Samsung SPH-A503 (The Drift)
- Manufacturer: Samsung Electronics
- Availability by region: November 2006
- Compatible networks: CDMA 1xEV-DO 800/1900 MHz
- Form factor: Slider
- Dimensions: 3.8" (H) x 1.8" (W) x 0.7" (D)
- Weight: 3.53 oz (100 g)
- Memory: 128 MB
- Removable storage: microSD
- Display: 240x320 pixel (2.12") TFT-LAC, 262K color
- Connectivity: 1xEV-DO, HSDPA, HSUPA, USB

= Samsung SPH-A503 =

Mobile device

The Samsung SPH-a503, known as The Drift, is a slider multimedia wireless mobile device, which comes in black or white.
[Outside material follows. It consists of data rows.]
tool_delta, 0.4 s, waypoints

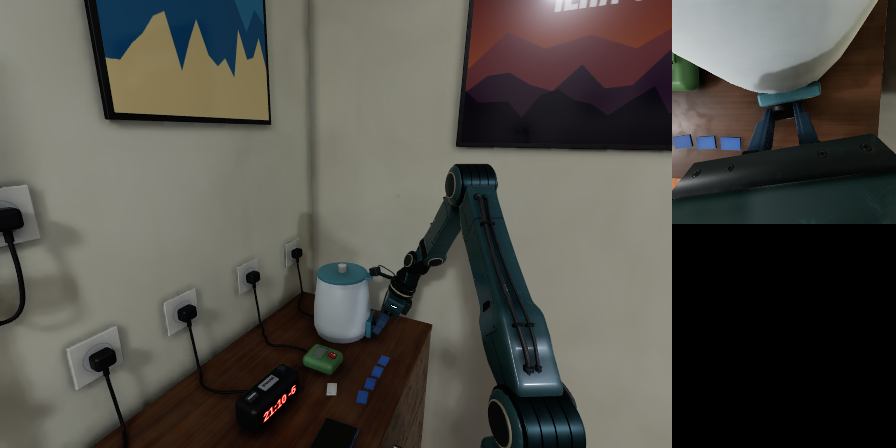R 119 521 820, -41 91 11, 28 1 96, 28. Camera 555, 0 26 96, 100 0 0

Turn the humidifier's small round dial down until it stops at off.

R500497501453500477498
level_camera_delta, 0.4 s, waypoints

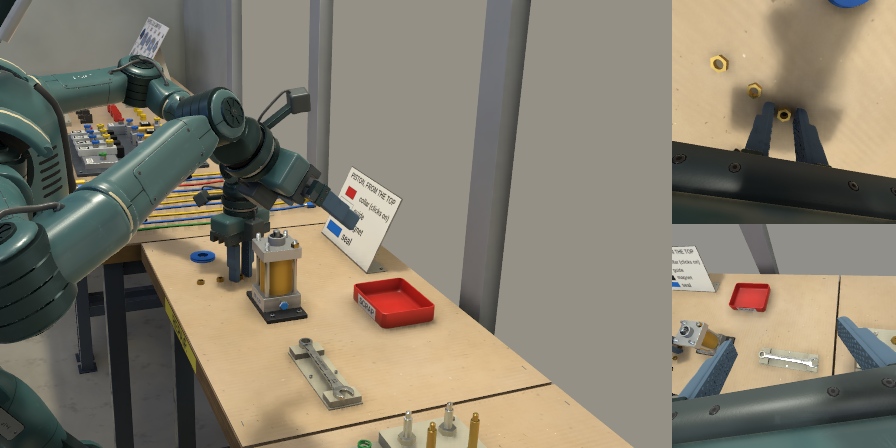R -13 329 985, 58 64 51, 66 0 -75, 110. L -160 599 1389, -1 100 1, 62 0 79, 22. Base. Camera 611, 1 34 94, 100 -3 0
It is sold by Helio, a joint venture between Earthlink (a U.S.-based internet service provider) and SK Telecom (a South Korea–based CDMA mobile telecom). The Drift is the first to have Location-Based Services bundled with the device. The Drift comes loaded with a version of Google Maps that uses the device's GPS to locate the user on a map and the Buddy Beacon application that lets friends share their current location with each other via MapQuest. The Drift was added to Helio's line-up in November 2006.